The thing about this that is striking to me is that for most people, the EU cookie directive has become more pain than something that actually works. From a consumer standpoint, it is merely an annoying pop up that gives bad user experience. Users just want to find the quickest way out of it and the website developers are happy to provide that – using the same dopamine driven design psychology that they use to get consumers to “Buy”, “Like” and “Share” things.
As an Engineer, this is annoying on several levels. It interrupts the user experience flow. It breaks immersive experience. It is annoying to implement. And even after all that, it doesn’t give users what they deserve because they accept everything without reading anything.
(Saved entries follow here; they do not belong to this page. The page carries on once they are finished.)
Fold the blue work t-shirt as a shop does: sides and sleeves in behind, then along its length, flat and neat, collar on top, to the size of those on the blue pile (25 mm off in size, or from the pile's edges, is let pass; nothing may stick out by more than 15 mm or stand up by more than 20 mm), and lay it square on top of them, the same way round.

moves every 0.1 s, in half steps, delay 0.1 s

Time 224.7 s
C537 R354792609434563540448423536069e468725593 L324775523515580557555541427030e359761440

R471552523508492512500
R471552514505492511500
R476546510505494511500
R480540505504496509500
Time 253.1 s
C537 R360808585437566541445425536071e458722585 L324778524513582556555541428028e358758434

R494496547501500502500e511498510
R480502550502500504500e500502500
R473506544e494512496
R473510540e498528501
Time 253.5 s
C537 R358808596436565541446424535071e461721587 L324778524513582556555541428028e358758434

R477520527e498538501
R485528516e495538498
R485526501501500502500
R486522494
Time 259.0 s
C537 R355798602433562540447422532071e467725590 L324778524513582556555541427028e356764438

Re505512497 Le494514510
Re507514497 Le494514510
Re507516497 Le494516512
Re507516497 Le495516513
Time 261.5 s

I’ll explore the potential solutions some other time, but for now, the only real approach is to “take control” by reviewing the cookie consent and proceeding in an informed manner. Whether you’re on a well known recipe website just cheekily reading that korma recipe or sifting through tons of web pages trying to figure out whether aliens really made the pyramids, take a few seconds of your time to review what you are consenting to. Or better yet, if you’re only browsing to check something quickly, use something like Firefox Focus (or incognito/private mode in your favourite web browser), which effectively gives you a disposable browser where when you’re done with your session, you can wipe the slate clean.
If you want to explore the wonderful world of websites and the cookies they work with, you can try https://www.cookieserve.com. Type in a URL and it’ll explain which cookies serve what purpose. Its not bullet proof but is good at catching google and facebook cookies if a website is sneakily using them.
You could also use browser plugins that prevent tracking cookies from being stored. I use uBlock Origin (chrome/firefox) which is a general tracking blocker. Additionally, if you use a modern web browser like Mozilla Firefox, it comes with tracking protection baked in and turned on. Not sure about Google Chrome, it probably doesn’t since Google’s revenue depends on Ads. I’ve heard of an alternative called Chromium – which is supposed to be the core open source version of Google Chrome without the Google stuff but I’m not too sure about it so can’t strongly recommend.